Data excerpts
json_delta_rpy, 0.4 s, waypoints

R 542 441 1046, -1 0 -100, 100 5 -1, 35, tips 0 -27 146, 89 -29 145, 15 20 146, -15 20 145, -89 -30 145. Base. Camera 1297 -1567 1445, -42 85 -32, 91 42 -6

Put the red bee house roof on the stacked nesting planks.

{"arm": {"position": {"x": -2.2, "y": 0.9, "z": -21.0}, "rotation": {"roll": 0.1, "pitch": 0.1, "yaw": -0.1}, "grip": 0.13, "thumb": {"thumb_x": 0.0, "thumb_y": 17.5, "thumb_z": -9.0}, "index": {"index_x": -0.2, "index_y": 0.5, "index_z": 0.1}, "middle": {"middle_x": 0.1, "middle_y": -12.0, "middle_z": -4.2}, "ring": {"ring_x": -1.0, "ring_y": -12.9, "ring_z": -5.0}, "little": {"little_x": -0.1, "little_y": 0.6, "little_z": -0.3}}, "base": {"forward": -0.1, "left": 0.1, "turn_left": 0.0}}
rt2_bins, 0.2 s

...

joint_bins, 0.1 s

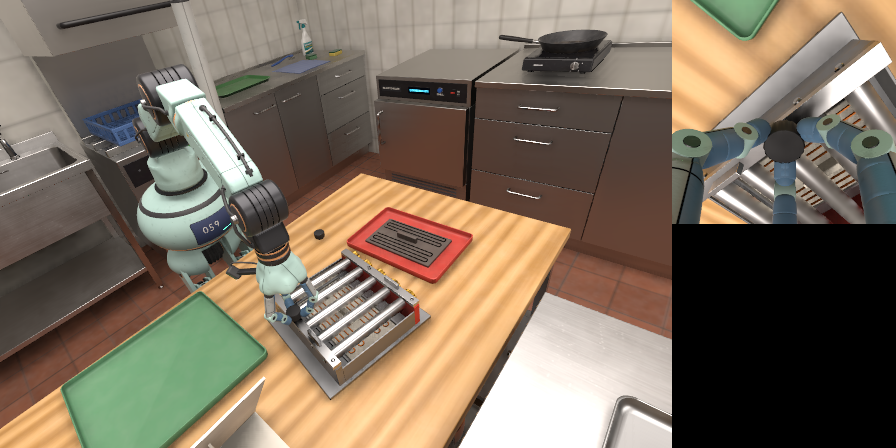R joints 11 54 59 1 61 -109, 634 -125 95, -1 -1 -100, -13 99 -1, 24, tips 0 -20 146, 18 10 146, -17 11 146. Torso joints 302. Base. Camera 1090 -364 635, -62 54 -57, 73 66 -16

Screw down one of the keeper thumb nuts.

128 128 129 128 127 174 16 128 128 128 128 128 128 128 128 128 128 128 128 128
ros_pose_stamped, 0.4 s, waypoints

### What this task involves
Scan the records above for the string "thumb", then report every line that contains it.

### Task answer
{"arm": {"position": {"x": -2.2, "y": 0.9, "z": -21.0}, "rotation": {"roll": 0.1, "pitch": 0.1, "yaw": -0.1}, "grip": 0.13, "thumb": {"thumb_x": 0.0, "thumb_y": 17.5, "thumb_z": -9.0}, "index": {"index_x": -0.2, "index_y": 0.5, "index_z": 0.1}, "middle": {"middle_x": 0.1, "middle_y": -12.0, "middle_z": -4.2}, "ring": {"ring_x": -1.0, "ring_y": -12.9, "ring_z": -5.0}, "little": {"little_x": -0.1, "little_y": 0.6, "little_z": -0.3}}, "base": {"forward": -0.1, "left": 0.1, "turn_left": 0.0}}
Screw down one of the keeper thumb nuts.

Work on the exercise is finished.